The H-1B and LCA petition data for North Carolina reveals a striking absence of high-skill immigration hiring concentrated in High Point's dominant employers. The top H-1B employers (Infosys, Cognizant, TCS, IBM India) concentrate their activity in the Research Triangle and Charlotte, not High Point. These companies employ Computer Systems Analysts, Software Developers, and Computer Programmers at average salaries ranging from $71,743 to $296,285—occupations and salary levels entirely disconnected from High Point's furniture, retail, and distribution employment.

This absence is economically revealing. Companies that simultaneously lay off domestic workers while importing high-skill H-1B workers typically occupy distinct geographic markets and skill categories. High Point's layoffs concentrate in low-skill to semi-skilled manufacturing, distribution, and retail positions ($35,000-$55,000 estimated wage range). No tension exists between these layoffs and H-1B hiring because they occupy entirely separate labor markets.

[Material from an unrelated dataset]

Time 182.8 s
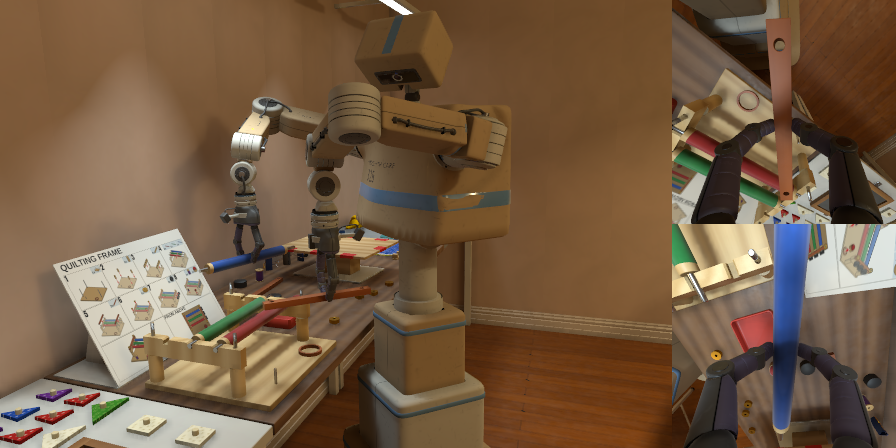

However, this disconnection itself represents a policy failure. High Point's displaced furniture manufacturing workers lack clear pathways into North Carolina's technology and advanced services sectors, where H-1B hiring is concentrated. The geographic and sectoral separation of declining employment (High Point) from growing employment (Research Triangle, Charlotte) means that workforce dislocation in High Point cannot be easily resolved through retraining or relocation assistance. The state's immigration policy and tech sector growth have bypassed regions like High Point entirely, leaving manufacturing-dependent communities without offsetting opportunity.

The data ultimately portrays High Point as a region experiencing accelerating structural decline despite favorable statewide labor market conditions. Manufacturing, retail, and distribution sectors that historically sustained the community continue contracting, while growth sectors emerging elsewhere in North Carolina offer no clear employment pathway for displaced workers. Recent acceleration in layoff notices suggests this trajectory is worsening rather than stabilizing.